Андрейка стоял в стороне, чутко прислушиваясь к разговору парней. Ему очень хотелось расспросить их о Лукиниче, о том, что делается в Костроме, да и еще о многом, но они не обращали на отрока внимания, а он не решался первым заговорить с ними.
Глава 8
Теплый осенний день в разгаре. Солнце заливает Кремлевский холм, сверкают купола церквей и соборов, в голубом небе плывут белые облачка. Но на земле неспокойно. Гудят тысячами голосов улицы и площади, едким смрадом тянет с пожарища, всюду тревожные, озабоченные лица. Шумит, волнуется люд московский – кричит, спорит, требует оружия. Ползут слухи, толки…
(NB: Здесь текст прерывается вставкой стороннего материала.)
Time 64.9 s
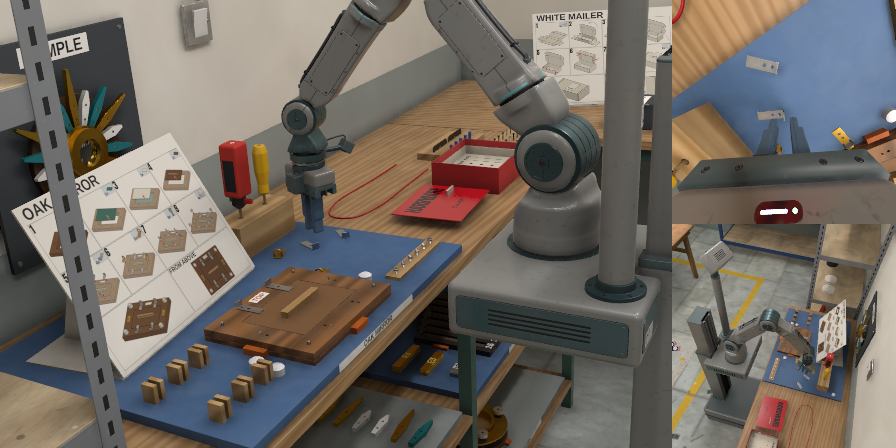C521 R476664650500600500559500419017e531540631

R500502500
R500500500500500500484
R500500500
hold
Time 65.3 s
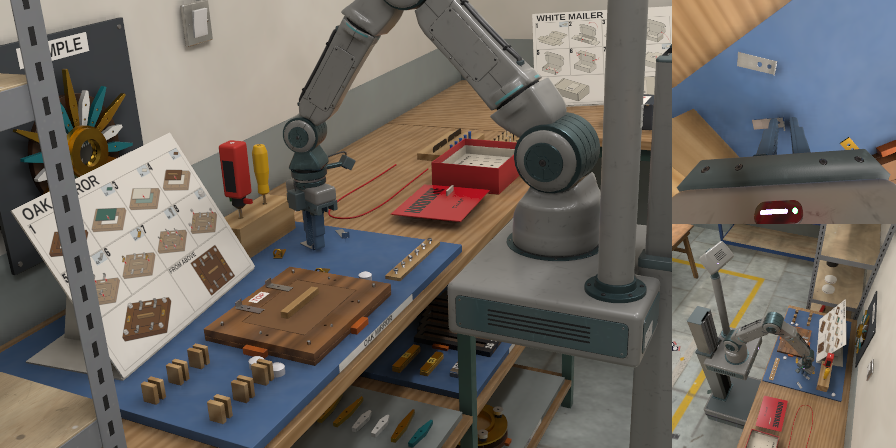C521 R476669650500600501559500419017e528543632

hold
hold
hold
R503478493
Хмурясь, прислушивается, приглядывается ко всему Лукинич. Получив наказ от Остея явиться к нему за ответной грамоткой до вечерни, он покинул великокняжий двор. Рядом, стараясь не отстать, торопливо вышагивает Андрейка, чуть позади с двумя лошадьми на поводу следует Михалка. Антипка остался возле Теремного дворца на случай, если гонцы вдруг потребуются воеводе.
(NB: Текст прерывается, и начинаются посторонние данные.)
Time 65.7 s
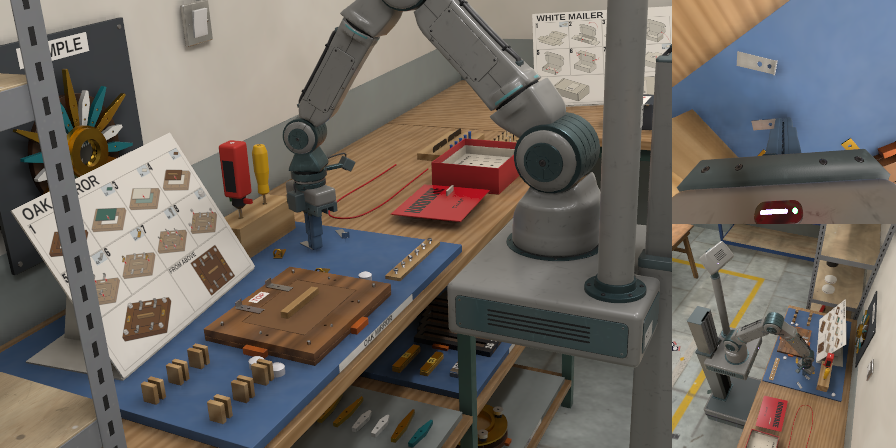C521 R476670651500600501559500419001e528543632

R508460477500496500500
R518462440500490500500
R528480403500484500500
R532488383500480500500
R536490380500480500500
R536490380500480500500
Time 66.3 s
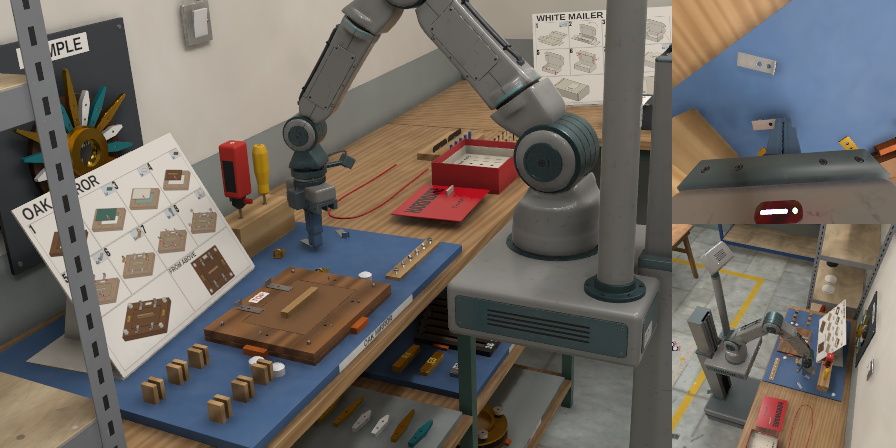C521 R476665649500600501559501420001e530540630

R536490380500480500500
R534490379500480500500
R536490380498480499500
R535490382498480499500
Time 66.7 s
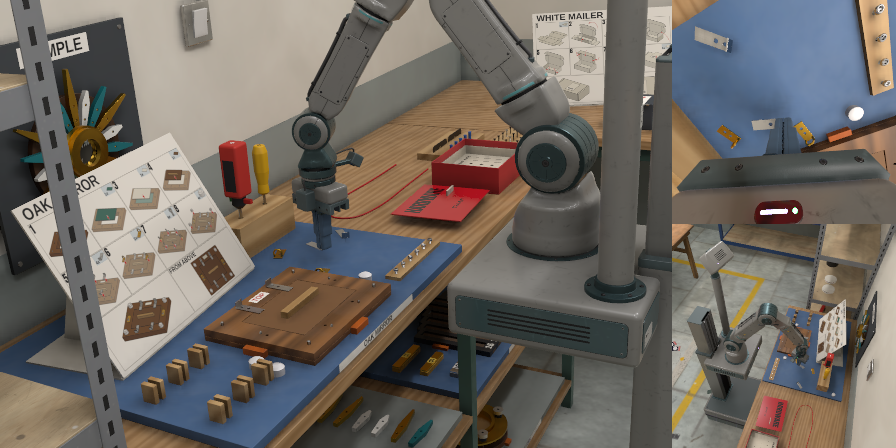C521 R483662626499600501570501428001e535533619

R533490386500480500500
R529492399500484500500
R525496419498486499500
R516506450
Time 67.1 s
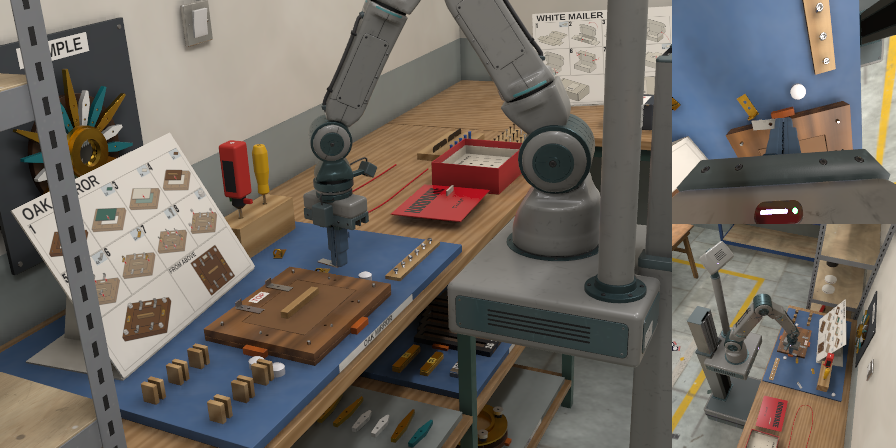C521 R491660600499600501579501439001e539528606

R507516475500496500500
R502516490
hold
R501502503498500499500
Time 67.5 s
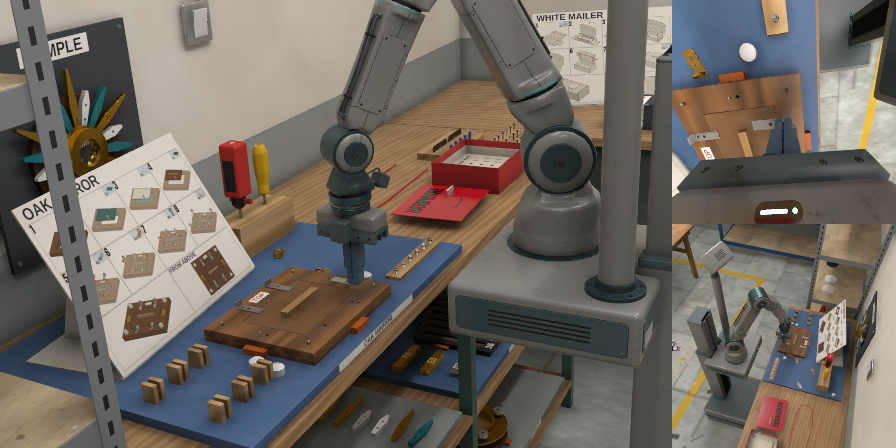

Строгое лицо бывалого воина сейчас кажется высеченным из камня. Всего полдня он в Москве, но успел многое приметить. Сравнивает предосадные дни литовщины, когда Ольгерд подходил к стенам Кремля, с сегодняшним, с беспокойством думает, как они не похожи. Все вроде бы так же. Крепость готовится к осаде. Горожане и селяне тащат на стены бревна и камни, устанавливают котлы для кипятка и смолы, чинят на пряслах крыши… Но опыт и чутье подсказывают Лукиничу: люди неспокойны, нет в них уверенности. Пугают, тревожат черные слухи, да и не привыкли москвичи к такому, что нет с ними в грозный час великого князя Дмитрия Ивановича. Возбуждены, злобятся по пустяшным причинам.
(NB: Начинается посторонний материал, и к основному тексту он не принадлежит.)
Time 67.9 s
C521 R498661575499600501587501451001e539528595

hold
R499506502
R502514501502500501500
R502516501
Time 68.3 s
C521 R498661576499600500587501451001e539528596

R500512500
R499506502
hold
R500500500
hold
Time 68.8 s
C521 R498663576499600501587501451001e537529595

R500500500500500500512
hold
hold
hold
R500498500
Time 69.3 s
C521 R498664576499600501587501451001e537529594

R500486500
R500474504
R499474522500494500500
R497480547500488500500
«Может, потому, что Остей – литвин, чужой на Москве? – размышляет Лукинич. – Так сие не в диковинку, Дмитрий и Андрей Ольгердовичи – тоже литвины, но все их почитают!»
В другом причина…
После веча на Ивановской площади князь Остей всерьез взялся за дело. По его наказу погнали телеги в Мячково, где добывался белый камень для кремлевских стен. Спустя день-другой каменщики стали чинить и достраивать крепостные укрепления. Плотники приступили к изготовлению заборол, настилали прохудившиеся крыши на башнях и пряслах. В Кремль везли припасы, бревна, смоловар. На площадях паяли котлы, устанавливали тяжелые самострелы на стенах, конники дозорили на дорогах. Но все эти заботы и неурядицы быстро переутомили князя – сказался недуг, который появился у него после тяжелого ранения в голову несколько лет назад. И теперь, когда Остей возглавил оборону Москвы, болезнь дала о себе знать снова. Сошел румянец, под глазами появились мешки. Он стал плохо спать, ночью его мучили черные сны. И хотя наутро вставал бодрым, где-то в середине дня, когда его одолевали очередные волнения и дела, у осадного воеводы будто обручем сдавливало голову, начинали болеть глаза, перехватывало дыхание. На смену свойственным ему живости ума и чувств приходили безразличие и вялость, он говорил и делал все, превозмогая себя.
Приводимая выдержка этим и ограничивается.